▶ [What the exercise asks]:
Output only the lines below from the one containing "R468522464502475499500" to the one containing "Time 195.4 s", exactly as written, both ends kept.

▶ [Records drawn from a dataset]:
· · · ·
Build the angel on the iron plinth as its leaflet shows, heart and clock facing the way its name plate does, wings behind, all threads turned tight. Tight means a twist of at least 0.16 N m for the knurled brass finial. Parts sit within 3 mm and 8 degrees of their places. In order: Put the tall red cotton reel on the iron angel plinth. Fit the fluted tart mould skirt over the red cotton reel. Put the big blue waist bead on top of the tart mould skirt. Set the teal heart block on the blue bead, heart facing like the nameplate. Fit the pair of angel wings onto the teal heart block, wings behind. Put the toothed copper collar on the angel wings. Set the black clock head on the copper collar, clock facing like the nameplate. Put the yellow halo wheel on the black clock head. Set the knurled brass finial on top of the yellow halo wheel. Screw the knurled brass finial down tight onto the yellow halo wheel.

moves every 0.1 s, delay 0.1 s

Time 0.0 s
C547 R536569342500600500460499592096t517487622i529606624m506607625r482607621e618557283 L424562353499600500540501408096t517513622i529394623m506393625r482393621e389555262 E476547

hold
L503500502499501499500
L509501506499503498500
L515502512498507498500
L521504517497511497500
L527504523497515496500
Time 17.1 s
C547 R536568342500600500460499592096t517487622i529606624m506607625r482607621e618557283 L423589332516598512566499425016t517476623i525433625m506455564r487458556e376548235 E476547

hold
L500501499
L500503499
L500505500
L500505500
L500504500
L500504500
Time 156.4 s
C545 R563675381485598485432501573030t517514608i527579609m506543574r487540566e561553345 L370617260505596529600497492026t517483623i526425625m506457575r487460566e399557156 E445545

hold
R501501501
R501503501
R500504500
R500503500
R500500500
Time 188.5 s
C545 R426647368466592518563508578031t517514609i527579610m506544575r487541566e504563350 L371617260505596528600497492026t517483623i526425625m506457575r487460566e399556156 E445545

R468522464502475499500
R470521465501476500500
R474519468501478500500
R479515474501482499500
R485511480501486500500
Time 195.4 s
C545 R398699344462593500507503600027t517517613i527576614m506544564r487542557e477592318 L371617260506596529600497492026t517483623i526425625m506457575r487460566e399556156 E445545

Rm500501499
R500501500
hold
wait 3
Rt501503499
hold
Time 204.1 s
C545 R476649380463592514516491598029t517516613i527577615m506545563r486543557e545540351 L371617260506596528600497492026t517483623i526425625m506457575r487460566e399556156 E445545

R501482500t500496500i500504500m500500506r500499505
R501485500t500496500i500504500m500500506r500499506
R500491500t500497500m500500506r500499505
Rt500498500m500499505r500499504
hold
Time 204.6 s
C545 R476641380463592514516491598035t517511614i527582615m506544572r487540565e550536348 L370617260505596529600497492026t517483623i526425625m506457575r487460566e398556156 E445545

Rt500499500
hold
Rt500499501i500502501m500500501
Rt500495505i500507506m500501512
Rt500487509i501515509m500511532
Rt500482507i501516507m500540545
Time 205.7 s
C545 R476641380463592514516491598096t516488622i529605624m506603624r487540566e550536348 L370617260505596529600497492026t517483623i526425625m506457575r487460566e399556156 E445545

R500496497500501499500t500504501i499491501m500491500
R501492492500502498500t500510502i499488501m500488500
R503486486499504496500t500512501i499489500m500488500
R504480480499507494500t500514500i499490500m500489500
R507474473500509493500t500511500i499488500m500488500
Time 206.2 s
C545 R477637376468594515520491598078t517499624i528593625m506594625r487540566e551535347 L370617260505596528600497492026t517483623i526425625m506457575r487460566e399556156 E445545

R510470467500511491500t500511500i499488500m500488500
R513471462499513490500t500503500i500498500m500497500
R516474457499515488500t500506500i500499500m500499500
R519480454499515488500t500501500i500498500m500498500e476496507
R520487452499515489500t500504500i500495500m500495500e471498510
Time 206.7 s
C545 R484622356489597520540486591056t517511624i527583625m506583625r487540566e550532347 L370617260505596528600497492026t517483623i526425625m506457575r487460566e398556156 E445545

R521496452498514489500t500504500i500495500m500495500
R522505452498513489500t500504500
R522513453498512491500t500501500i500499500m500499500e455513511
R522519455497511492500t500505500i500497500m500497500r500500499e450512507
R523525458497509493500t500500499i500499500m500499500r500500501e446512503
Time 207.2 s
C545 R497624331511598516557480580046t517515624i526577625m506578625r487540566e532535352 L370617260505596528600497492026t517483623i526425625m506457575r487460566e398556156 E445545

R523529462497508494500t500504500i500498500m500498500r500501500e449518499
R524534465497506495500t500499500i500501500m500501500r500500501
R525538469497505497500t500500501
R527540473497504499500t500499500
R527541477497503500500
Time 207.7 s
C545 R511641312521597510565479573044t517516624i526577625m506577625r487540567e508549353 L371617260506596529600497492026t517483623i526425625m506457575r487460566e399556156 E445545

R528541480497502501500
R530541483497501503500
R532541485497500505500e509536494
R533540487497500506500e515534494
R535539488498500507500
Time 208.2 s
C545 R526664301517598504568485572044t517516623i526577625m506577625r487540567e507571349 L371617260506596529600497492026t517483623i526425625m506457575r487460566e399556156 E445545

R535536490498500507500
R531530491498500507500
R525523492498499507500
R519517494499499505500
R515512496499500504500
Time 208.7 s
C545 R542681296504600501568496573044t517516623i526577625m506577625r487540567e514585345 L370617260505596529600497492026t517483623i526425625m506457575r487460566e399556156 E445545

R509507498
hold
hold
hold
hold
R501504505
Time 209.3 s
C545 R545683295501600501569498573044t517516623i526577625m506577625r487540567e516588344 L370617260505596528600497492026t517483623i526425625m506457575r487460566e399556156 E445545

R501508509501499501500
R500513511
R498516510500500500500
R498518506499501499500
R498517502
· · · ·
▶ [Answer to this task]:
R468522464502475499500
R470521465501476500500
R474519468501478500500
R479515474501482499500
R485511480501486500500
Time 195.4 s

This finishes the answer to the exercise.